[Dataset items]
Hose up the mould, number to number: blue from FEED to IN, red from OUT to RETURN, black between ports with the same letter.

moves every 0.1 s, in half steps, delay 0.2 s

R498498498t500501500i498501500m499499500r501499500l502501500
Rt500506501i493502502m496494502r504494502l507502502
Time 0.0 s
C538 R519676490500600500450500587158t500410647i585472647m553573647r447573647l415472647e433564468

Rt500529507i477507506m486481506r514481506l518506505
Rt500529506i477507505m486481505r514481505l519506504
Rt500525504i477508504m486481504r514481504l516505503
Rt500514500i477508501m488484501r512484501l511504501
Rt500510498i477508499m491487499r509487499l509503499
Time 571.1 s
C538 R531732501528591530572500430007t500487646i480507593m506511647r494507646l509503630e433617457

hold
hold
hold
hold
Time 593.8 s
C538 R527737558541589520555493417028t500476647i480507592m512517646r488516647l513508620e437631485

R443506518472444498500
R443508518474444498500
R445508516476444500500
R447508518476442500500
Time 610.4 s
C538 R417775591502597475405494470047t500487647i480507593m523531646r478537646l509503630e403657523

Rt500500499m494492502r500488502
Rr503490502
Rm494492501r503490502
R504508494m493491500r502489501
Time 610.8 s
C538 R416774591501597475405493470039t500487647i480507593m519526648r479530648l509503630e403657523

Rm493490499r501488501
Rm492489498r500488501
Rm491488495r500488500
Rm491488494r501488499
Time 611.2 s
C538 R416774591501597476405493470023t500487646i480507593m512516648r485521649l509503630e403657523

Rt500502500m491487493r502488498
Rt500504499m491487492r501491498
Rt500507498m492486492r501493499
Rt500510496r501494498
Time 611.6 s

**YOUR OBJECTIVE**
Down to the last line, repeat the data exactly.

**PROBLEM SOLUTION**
Hose up the mould, number to number: blue from FEED to IN, red from OUT to RETURN, black between ports with the same letter.

moves every 0.1 s, in half steps, delay 0.2 s

R498498498t500501500i498501500m499499500r501499500l502501500
Rt500506501i493502502m496494502r504494502l507502502
Time 0.0 s
C538 R519676490500600500450500587158t500410647i585472647m553573647r447573647l415472647e433564468

Rt500529507i477507506m486481506r514481506l518506505
Rt500529506i477507505m486481505r514481505l519506504
Rt500525504i477508504m486481504r514481504l516505503
Rt500514500i477508501m488484501r512484501l511504501
Rt500510498i477508499m491487499r509487499l509503499
Time 571.1 s
C538 R531732501528591530572500430007t500487646i480507593m506511647r494507646l509503630e433617457

hold
hold
hold
hold
Time 593.8 s
C538 R527737558541589520555493417028t500476647i480507592m512517646r488516647l513508620e437631485

R443506518472444498500
R443508518474444498500
R445508516476444500500
R447508518476442500500
Time 610.4 s
C538 R417775591502597475405494470047t500487647i480507593m523531646r478537646l509503630e403657523

Rt500500499m494492502r500488502
Rr503490502
Rm494492501r503490502
R504508494m493491500r502489501
Time 610.8 s
C538 R416774591501597475405493470039t500487647i480507593m519526648r479530648l509503630e403657523

Rm493490499r501488501
Rm492489498r500488501
Rm491488495r500488500
Rm491488494r501488499
Time 611.2 s
C538 R416774591501597476405493470023t500487646i480507593m512516648r485521649l509503630e403657523

Rt500502500m491487493r502488498
Rt500504499m491487492r501491498
Rt500507498m492486492r501493499
Rt500510496r501494498
Time 611.6 s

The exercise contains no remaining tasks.